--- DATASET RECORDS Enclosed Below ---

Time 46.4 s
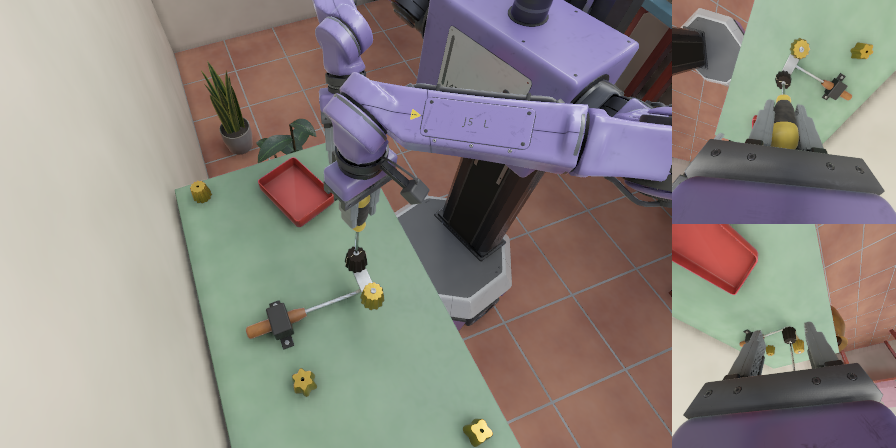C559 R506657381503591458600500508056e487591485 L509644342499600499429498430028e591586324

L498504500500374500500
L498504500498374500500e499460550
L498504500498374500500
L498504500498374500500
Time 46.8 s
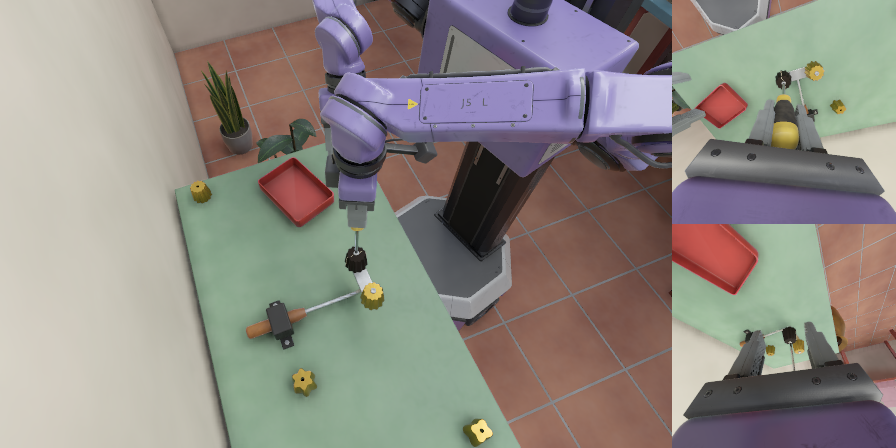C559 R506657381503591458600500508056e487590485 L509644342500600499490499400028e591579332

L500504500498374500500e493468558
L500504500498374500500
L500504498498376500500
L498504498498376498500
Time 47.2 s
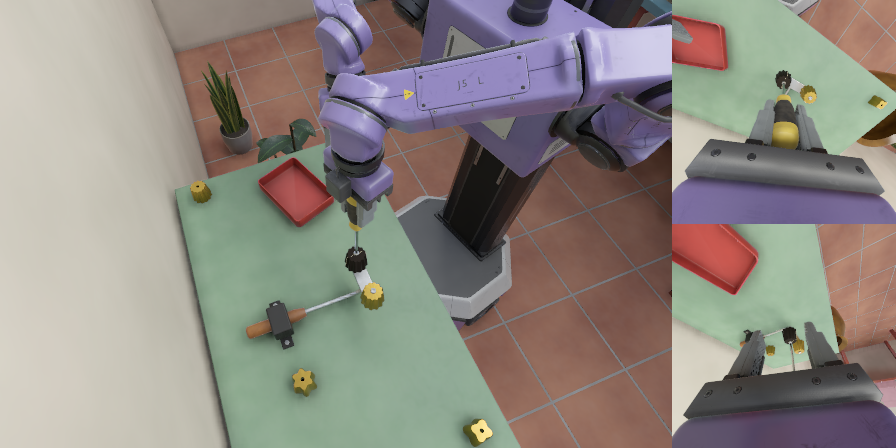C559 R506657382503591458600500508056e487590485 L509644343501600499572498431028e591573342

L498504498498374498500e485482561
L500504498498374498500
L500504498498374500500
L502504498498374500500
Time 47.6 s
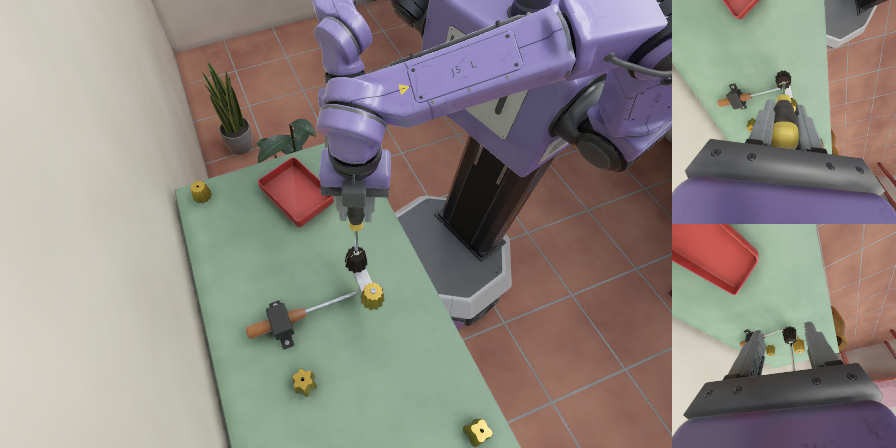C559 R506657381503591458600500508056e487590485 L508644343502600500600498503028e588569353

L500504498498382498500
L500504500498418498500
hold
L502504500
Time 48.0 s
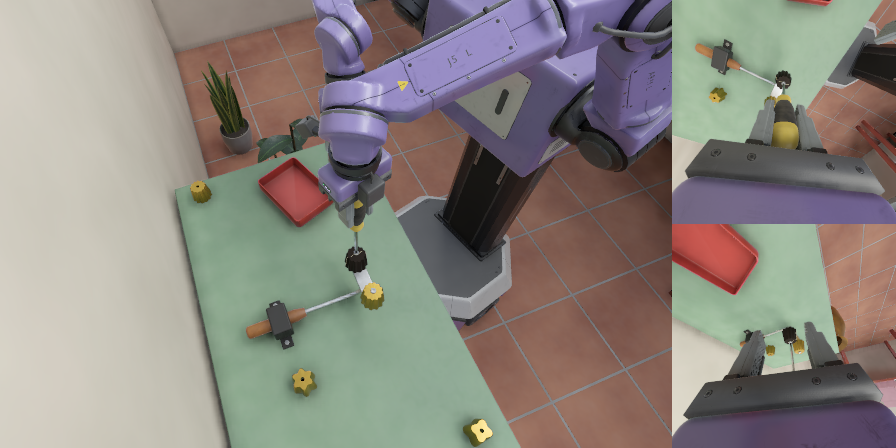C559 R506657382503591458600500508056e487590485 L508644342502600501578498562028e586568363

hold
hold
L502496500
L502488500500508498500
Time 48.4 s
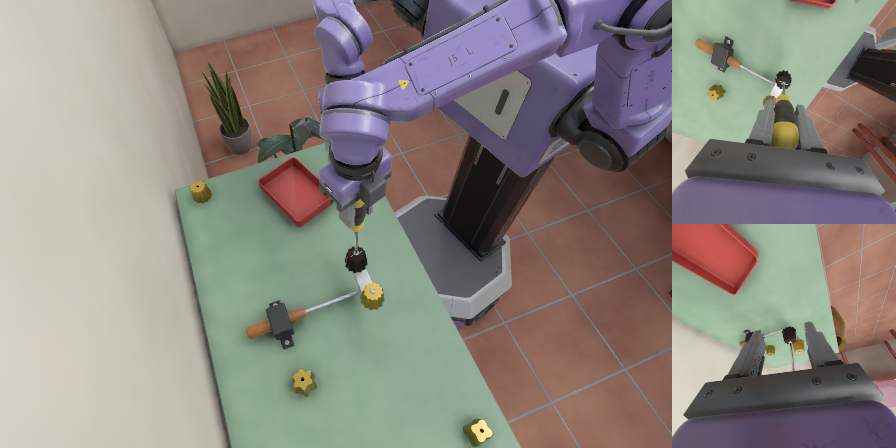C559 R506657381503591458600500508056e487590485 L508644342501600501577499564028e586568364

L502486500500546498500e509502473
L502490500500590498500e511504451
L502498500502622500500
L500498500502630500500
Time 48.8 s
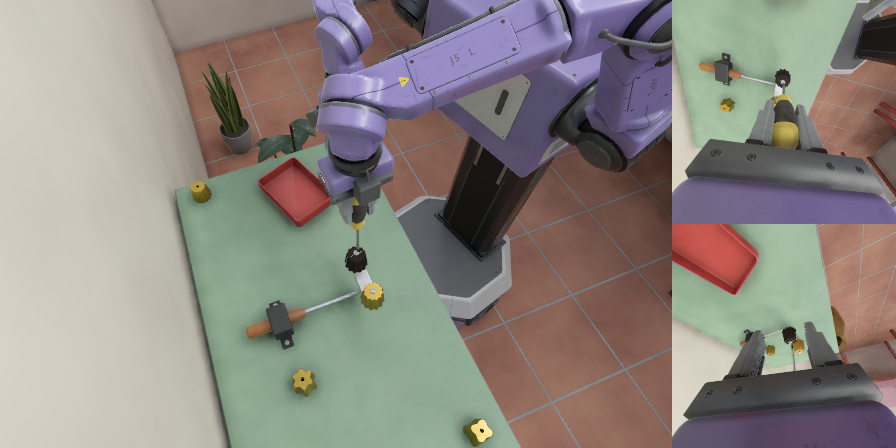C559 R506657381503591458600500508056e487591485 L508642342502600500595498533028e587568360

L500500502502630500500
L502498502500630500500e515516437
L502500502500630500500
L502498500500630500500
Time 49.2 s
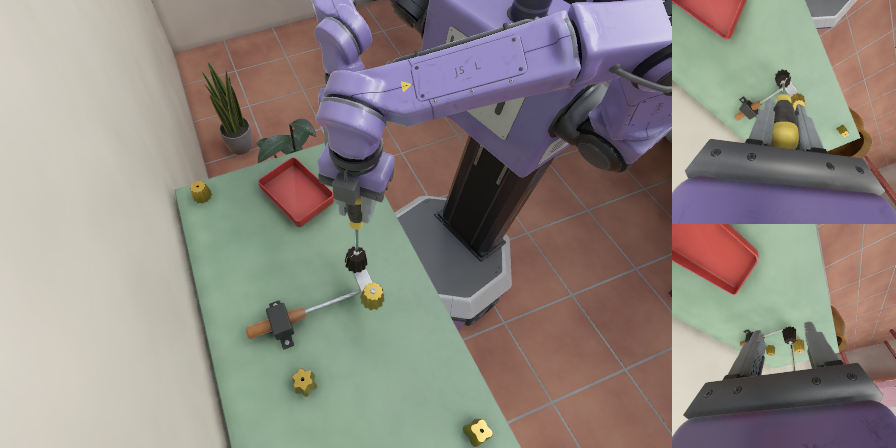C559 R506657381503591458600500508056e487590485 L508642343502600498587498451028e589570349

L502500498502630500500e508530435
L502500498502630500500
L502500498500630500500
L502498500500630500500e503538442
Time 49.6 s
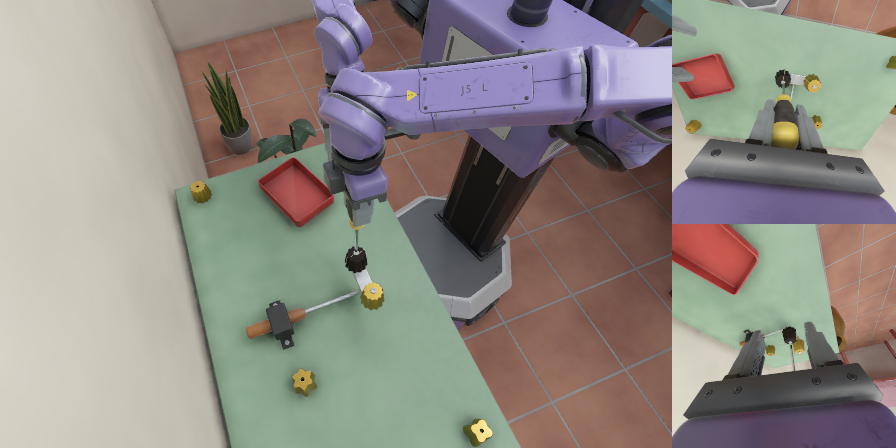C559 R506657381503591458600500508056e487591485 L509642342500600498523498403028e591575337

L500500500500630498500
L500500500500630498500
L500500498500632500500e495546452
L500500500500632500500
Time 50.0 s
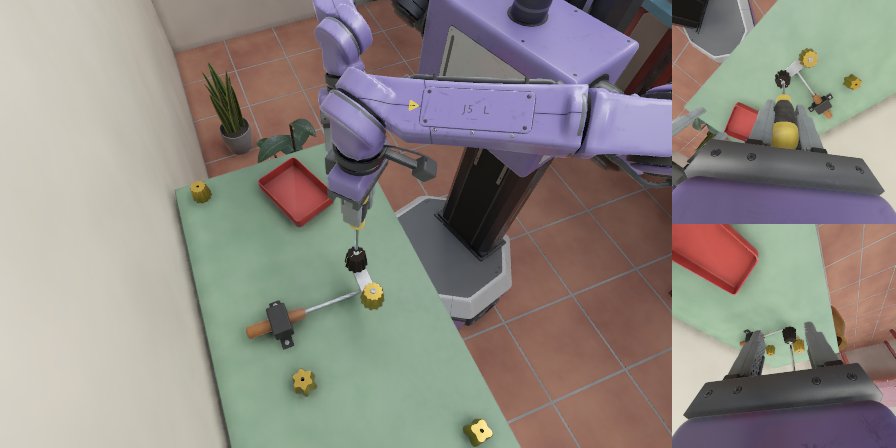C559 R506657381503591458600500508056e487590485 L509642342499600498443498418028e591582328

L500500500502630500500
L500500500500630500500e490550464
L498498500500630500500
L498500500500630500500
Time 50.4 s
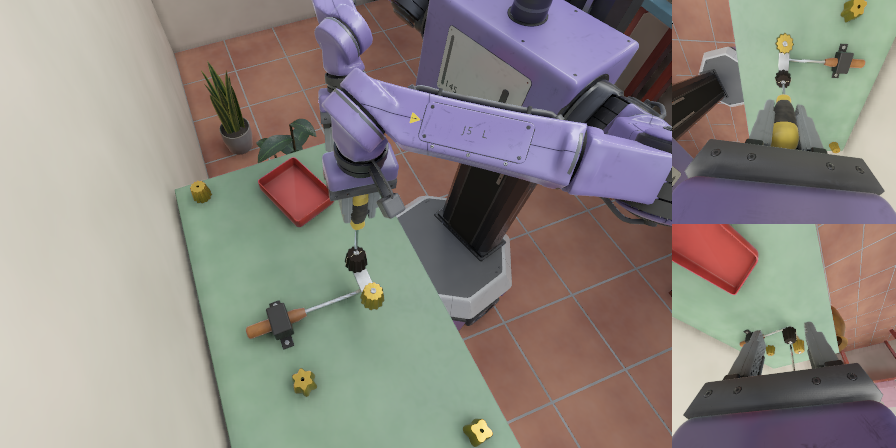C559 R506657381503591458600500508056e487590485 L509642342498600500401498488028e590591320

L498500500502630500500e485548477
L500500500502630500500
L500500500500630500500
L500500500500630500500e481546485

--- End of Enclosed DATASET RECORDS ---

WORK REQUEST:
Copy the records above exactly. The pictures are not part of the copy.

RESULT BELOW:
Time 46.4 s
C559 R506657381503591458600500508056e487591485 L509644342499600499429498430028e591586324

L498504500500374500500
L498504500498374500500e499460550
L498504500498374500500
L498504500498374500500
Time 46.8 s
C559 R506657381503591458600500508056e487590485 L509644342500600499490499400028e591579332

L500504500498374500500e493468558
L500504500498374500500
L500504498498376500500
L498504498498376498500
Time 47.2 s
C559 R506657382503591458600500508056e487590485 L509644343501600499572498431028e591573342

L498504498498374498500e485482561
L500504498498374498500
L500504498498374500500
L502504498498374500500
Time 47.6 s
C559 R506657381503591458600500508056e487590485 L508644343502600500600498503028e588569353

L500504498498382498500
L500504500498418498500
hold
L502504500
Time 48.0 s
C559 R506657382503591458600500508056e487590485 L508644342502600501578498562028e586568363

hold
hold
L502496500
L502488500500508498500
Time 48.4 s
C559 R506657381503591458600500508056e487590485 L508644342501600501577499564028e586568364

L502486500500546498500e509502473
L502490500500590498500e511504451
L502498500502622500500
L500498500502630500500
Time 48.8 s
C559 R506657381503591458600500508056e487591485 L508642342502600500595498533028e587568360

L500500502502630500500
L502498502500630500500e515516437
L502500502500630500500
L502498500500630500500
Time 49.2 s
C559 R506657381503591458600500508056e487590485 L508642343502600498587498451028e589570349

L502500498502630500500e508530435
L502500498502630500500
L502500498500630500500
L502498500500630500500e503538442
Time 49.6 s
C559 R506657381503591458600500508056e487591485 L509642342500600498523498403028e591575337

L500500500500630498500
L500500500500630498500
L500500498500632500500e495546452
L500500500500632500500
Time 50.0 s
C559 R506657381503591458600500508056e487590485 L509642342499600498443498418028e591582328

L500500500502630500500
L500500500500630500500e490550464
L498498500500630500500
L498500500500630500500
Time 50.4 s
C559 R506657381503591458600500508056e487590485 L509642342498600500401498488028e590591320

L498500500502630500500e485548477
L500500500502630500500
L500500500500630500500
L500500500500630500500e481546485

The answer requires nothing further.